The custom was well-developed in San Francisco. An 1886 story on the fading of the days of the 1849 California Gold Rush calls the free lunch fiend the "only landmark of the past". It asks "how do all these idle people live" and asserts: "It is the free lunch system that keeps them alive. Take away that peculiarly California institution and they would all starve." Rudyard Kipling, writing in 1891, noted how he

came upon a barroom full of bad Salon pictures in which men with hats on the backs of their heads were wolfing food from a counter. It was the institution of the "free lunch" I had struck. You paid for a drink and got as much as you wanted to eat. For something less than a rupee a day a man can feed himself sumptuously in San Francisco, even though he be a bankrupt.
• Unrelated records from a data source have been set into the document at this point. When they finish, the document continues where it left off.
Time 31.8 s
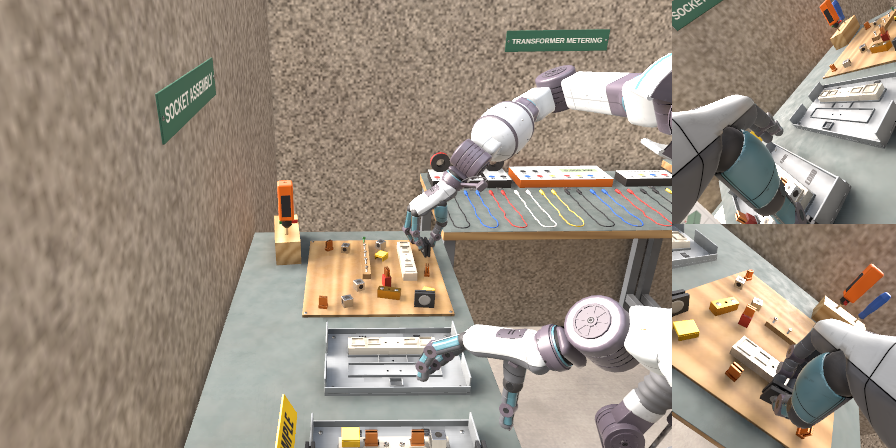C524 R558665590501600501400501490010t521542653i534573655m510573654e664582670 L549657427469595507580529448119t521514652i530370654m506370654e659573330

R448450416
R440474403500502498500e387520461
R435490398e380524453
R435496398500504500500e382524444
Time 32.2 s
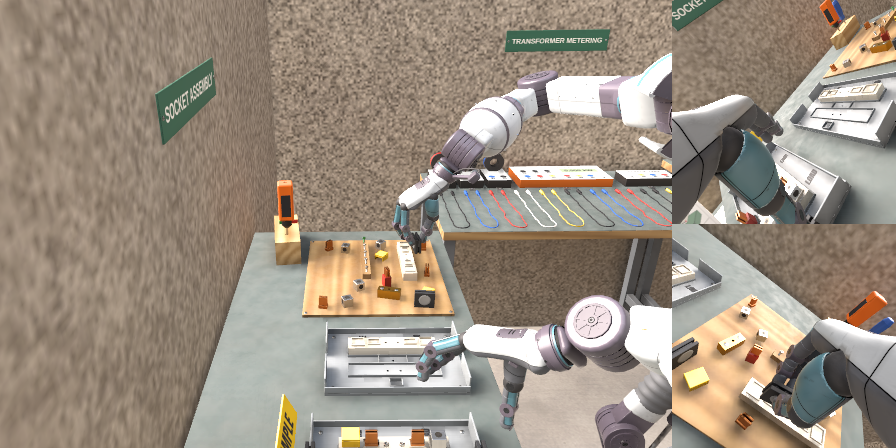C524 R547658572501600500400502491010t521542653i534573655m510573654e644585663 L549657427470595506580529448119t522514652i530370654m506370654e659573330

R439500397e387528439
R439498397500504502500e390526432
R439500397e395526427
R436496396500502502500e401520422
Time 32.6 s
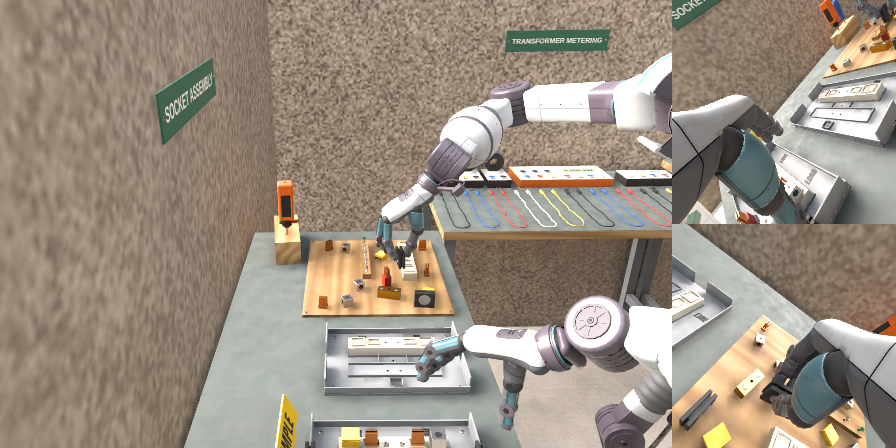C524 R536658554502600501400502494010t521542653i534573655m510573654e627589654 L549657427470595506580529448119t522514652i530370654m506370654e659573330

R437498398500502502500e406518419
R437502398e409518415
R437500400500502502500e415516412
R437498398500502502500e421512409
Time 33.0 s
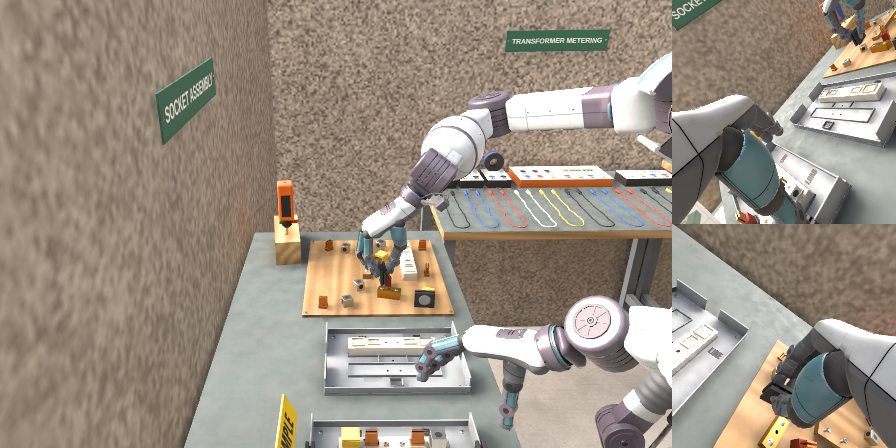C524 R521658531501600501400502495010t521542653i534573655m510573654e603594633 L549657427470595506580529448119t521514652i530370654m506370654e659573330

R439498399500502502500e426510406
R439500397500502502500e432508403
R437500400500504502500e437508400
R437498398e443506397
Remember this if ever you are stranded in these parts.

A 1919 novel compared a war zone to the free lunch experience, by saying "the shells and shrapnels was flyin round and over our heads thicker than hungry bums around a free lunch counter".

== Controversies ==
The temperance movement opposed the free lunch as promoting the consumption of alcohol. An 1874 history of the movement writes:
In the cities, there are prominent rooms on fashionable streets that hold out the sign "Free Lunch." Does it mean that some [philanthropist] ... has gone systematically to work setting out tables ... placing about them a score of the most beautiful and winning young ladies ... hiring a band of music? Ah, no! ... there are men who do all this in order to hide the main feature of their peculiar institution. Out of sight is a well-filled bar, which is the centre about which all these other things are made to revolve. All the gathered fascinations and attractions are as so many baits to allure men into the net that is spread for them. Thus consummate art plies the work of death, and virtue, reputation, and every good are sacrificed at these worse than Moloch shrines.
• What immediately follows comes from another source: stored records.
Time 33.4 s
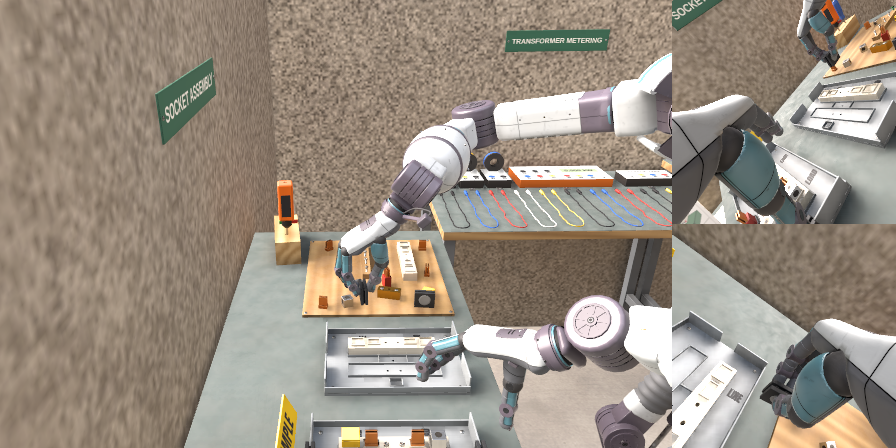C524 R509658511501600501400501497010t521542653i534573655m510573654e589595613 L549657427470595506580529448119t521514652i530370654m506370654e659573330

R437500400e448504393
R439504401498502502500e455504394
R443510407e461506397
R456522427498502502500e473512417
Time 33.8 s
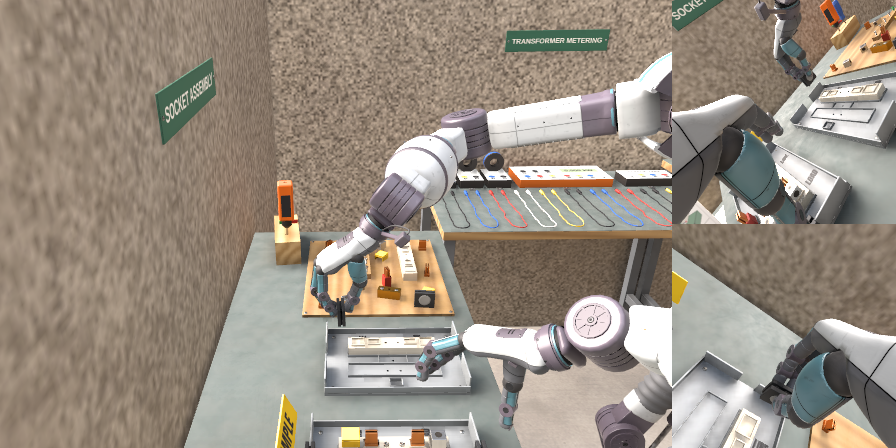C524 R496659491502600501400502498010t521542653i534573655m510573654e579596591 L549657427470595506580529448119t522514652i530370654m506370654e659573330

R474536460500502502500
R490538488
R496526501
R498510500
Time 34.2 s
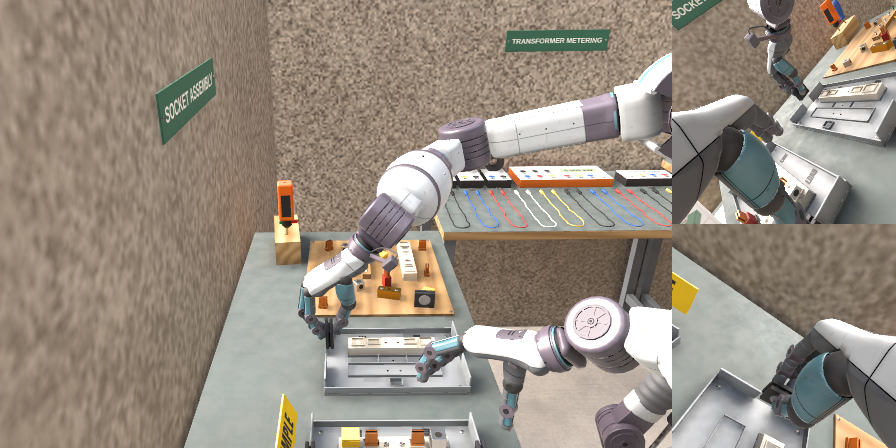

Reformer William T. Stead suggested that the free lunch performed a social relief function. He commented that in winter in 1894 the suffering of the poor in need of food
"would have been very much greater had it not been for the help given by the labor unions to their members and for an agency which, without pretending to be of much account from a charitable point of view, nevertheless fed more hungry people in Chicago than all the other agencies, religious, charitable, and municipal, put together. I refer to the Free Lunch of the saloons. There are from six to seven thousand saloons in Chicago. In one half of these a free lunch is provided every day of the week."
He stated that "in many cases the free lunch is really a free lunch", citing an example of a saloon which did not insist on a drink purchase, although commenting that this saloon was "better than its neighbors". Stead cites a newspaper's estimate that the saloon keepers fed 60,000 people a day and that this represented a contribution of about $18,000 a week toward the relief of the destitute in Chicago.

In 1896, the New York State legislature passed the Raines law which was intended to regulate liquor traffic. Among its many provisions, one forbade the sale of liquor unless accompanied by food. Another outlawed the free lunch. In 1897, it was amended to allow free lunches again.